Aino groaned, slowly nodding her head. “I am gonna throw up.”
“We will get something for that. I have another surgery to do, and I will see you a little later.” Aino watched through a haze as Dr. Fine spoke to a nurse who injected something in Aino’s IV line. “Once you are feeling a little better, we can remove this. Are you in pain?”
“A little,” she replied as the world around her slowly began to clear. “I am really cold and thirsty.”
The nurse covered her with a heated blanket and smiled. “Why don’t you let your stomach settle a little, and then I will get you a glass of ginger ale.”
“Okay.”
Aino closed her eyes, the feeling of impending vomit fading. The room was too bright, and she squinted, watching the people move around her. Benny came over and took her hand. “How you doing, kid?”
“Benny, why are you here?”
“Why wouldn’t I be as the only relative to my sweet niece. I had to come check on you. Condor is out cold anyway.”
“Is he all right?”
“Yeah, the nurse said that they gave him a shot because he was in a lot of pain. It knocked him out.”
“What’s going on at the club? How is what’s her name working out?”
“I presume you mean Seuss?”
“Yeah, that’s it. I’m stoned, Benny.”
“I see that. Seuss is doing fine. She was a good choice. I think her and Kevin hit it off big. How is Condor?”
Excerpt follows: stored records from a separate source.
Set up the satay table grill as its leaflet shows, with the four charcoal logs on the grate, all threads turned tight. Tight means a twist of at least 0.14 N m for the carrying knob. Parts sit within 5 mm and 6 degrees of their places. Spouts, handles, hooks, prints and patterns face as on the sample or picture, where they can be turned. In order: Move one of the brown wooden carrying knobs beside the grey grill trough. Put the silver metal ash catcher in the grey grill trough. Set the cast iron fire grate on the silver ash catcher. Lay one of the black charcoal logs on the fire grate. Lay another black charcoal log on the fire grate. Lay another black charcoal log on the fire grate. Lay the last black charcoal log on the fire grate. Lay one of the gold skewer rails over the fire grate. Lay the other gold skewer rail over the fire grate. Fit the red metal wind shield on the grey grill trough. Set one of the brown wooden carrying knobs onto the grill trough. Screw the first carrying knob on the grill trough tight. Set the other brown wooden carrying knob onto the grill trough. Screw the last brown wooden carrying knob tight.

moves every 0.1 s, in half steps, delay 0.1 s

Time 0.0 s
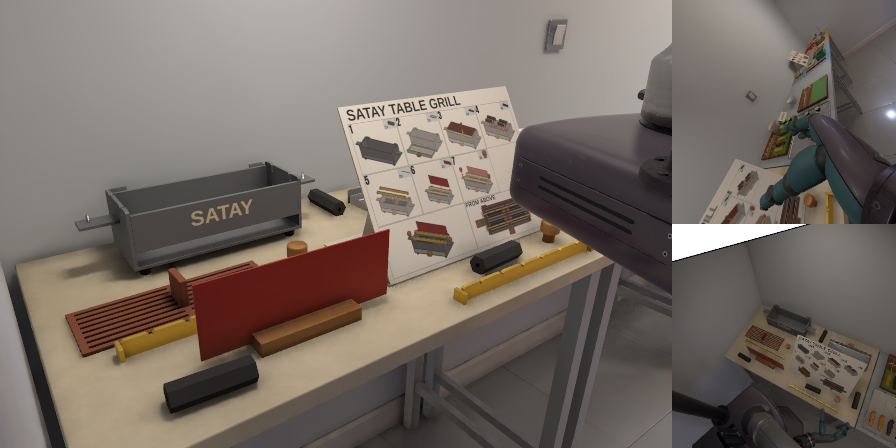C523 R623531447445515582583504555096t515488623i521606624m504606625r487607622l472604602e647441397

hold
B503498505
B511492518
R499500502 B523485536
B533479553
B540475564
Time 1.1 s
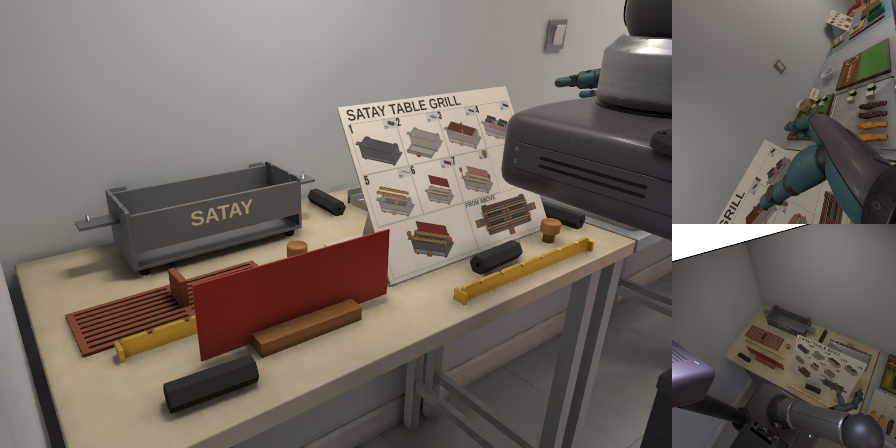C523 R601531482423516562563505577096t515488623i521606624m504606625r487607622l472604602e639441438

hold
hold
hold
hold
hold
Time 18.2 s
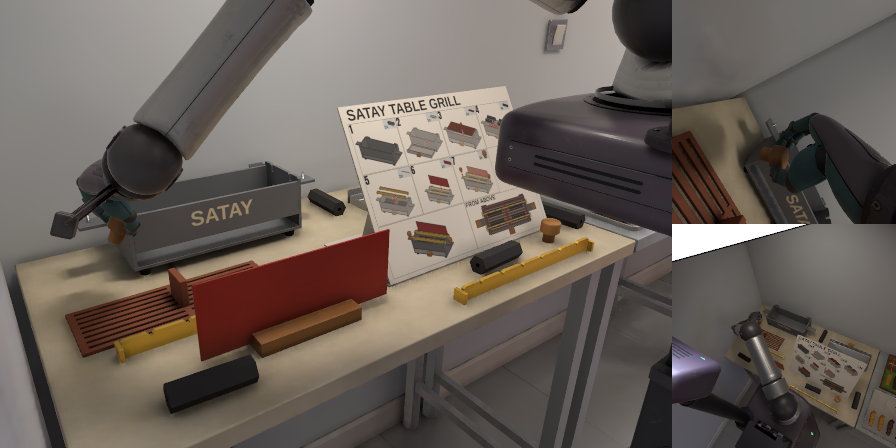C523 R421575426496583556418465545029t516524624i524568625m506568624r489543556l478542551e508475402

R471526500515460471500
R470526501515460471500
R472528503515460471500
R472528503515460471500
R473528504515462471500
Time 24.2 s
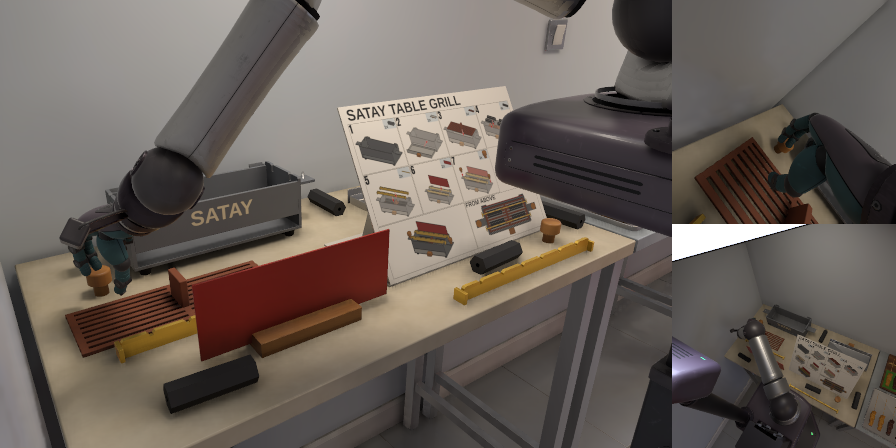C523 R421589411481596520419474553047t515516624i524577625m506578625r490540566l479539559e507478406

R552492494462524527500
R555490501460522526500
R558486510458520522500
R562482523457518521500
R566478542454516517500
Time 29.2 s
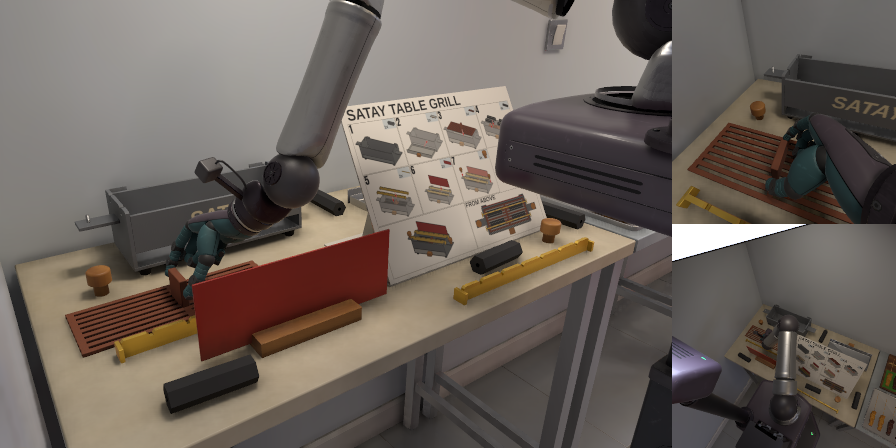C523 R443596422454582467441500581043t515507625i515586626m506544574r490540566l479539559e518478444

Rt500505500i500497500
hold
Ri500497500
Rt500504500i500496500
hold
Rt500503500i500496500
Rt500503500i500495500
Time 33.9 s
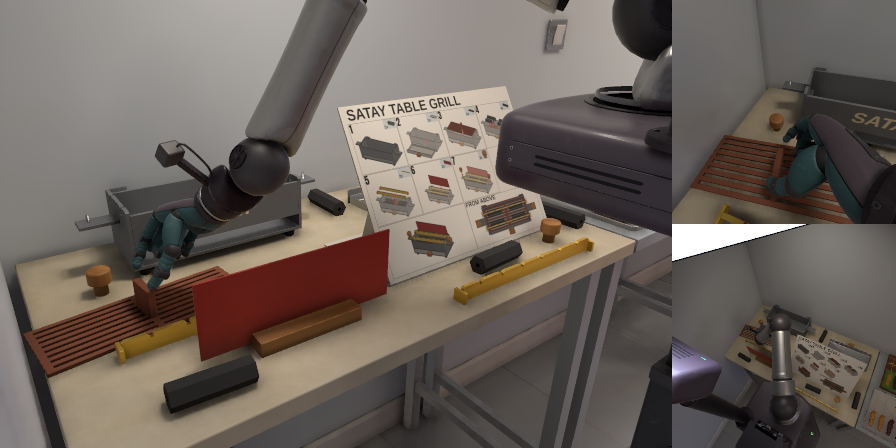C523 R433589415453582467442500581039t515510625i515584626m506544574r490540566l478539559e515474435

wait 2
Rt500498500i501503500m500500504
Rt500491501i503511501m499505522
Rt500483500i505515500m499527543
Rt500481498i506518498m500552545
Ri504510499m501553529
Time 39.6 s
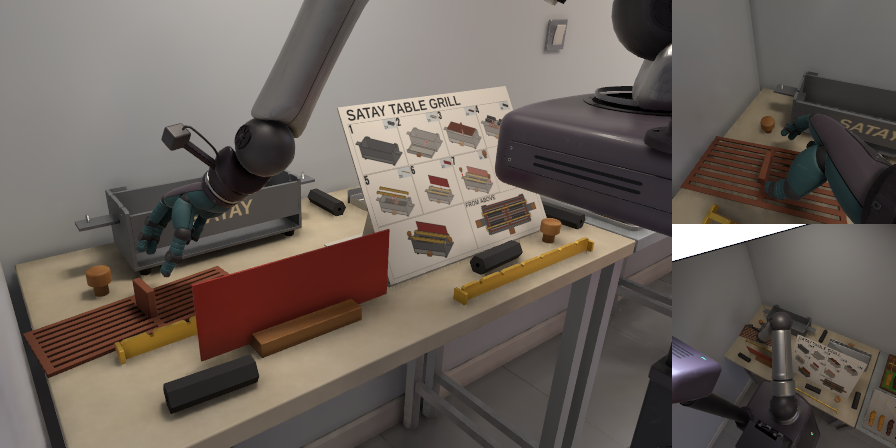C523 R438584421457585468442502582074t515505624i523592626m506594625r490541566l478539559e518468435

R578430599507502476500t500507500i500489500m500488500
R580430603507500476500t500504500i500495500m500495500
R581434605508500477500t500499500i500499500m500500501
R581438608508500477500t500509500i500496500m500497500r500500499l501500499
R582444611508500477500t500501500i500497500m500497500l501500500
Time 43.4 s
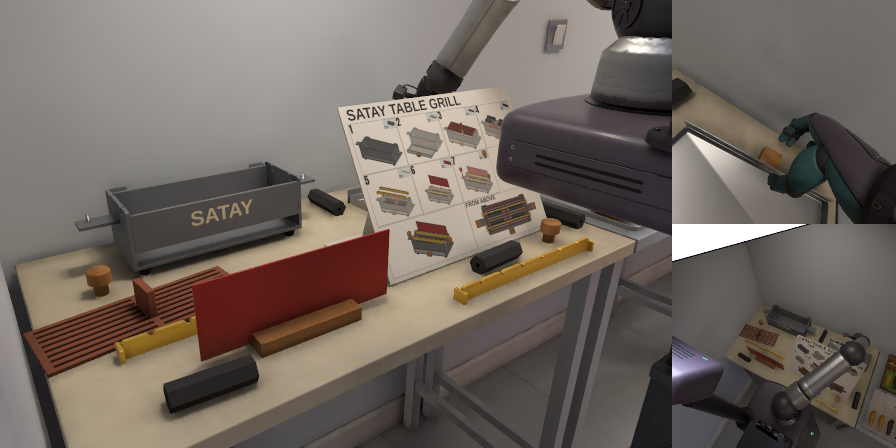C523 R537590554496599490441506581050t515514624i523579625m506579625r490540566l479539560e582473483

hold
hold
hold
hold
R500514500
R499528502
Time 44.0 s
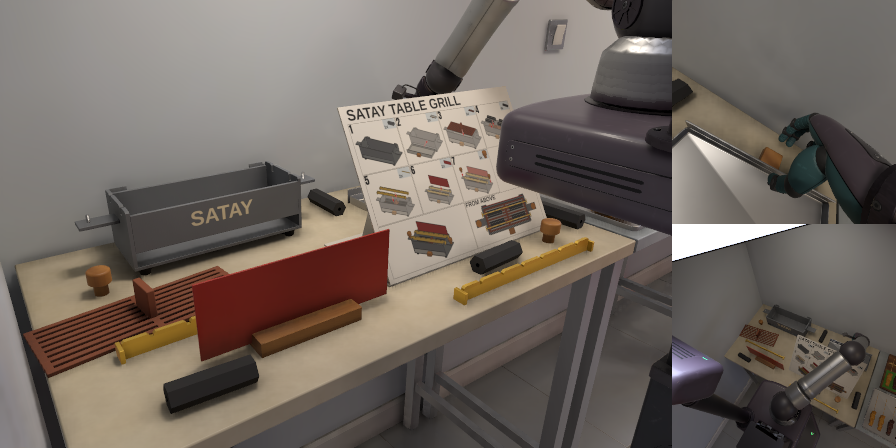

“I don’t know. I think I cheered him up a little, but he is really down. I’m so afraid he is going to push me out of his life. I never felt like this before. I never cared if a man wasn’t there in the morning. I used to throw them out so I didn’t have to deal with them. I don’t know how to handle what I am feeling.”
“Give him some time, Aino. He is hurting, and he is not any more secure in his feelings than you are. I know he loves you, and he knows it, too. Don’t let him push you away.”
“Sir, are you a family member?”
“I am the only family she has. I was on my way down from seeing her fiancé who is upstairs, and I wanted to see how she was. I can’t stay anyway.” He leaned and kissed Aino on the cheek. “Things will get better.”
“If they don’t, we are both in trouble.”
Benny chuckled and let the nurse chase him from the room. She returned to Aino and handed her a glass of ginger ale. “Feeling up to a trip upstairs?”
“I guess,” she said, taking the glass and sipping at it. “Can I have something to eat?”
“I will have a light meal sent up to you. Don’t try and overdo it though. Eat slowly.”
“Okay.”
“I will go get someone to bring you up to your room. Then I will come back and take the IV line out. Let someone know if you are in pain or you get sick again, okay?”
“I will.”
“Good.” The nurse walked away, leaving her with the bubbling glass of overly sweet soda.
She arrived back in the room a little while later. Condor was sitting up, eating a bowl of Jell-O. He smiled. “Everything went okay?”
“I guess so.”
“How are you feeling?”
“Like shit, and you?”
“About the same. We are a sad pair.” He chuckled and then instantly regretted it as pain flared in his ribs.
“Benny snuck in to see me and got thrown out.”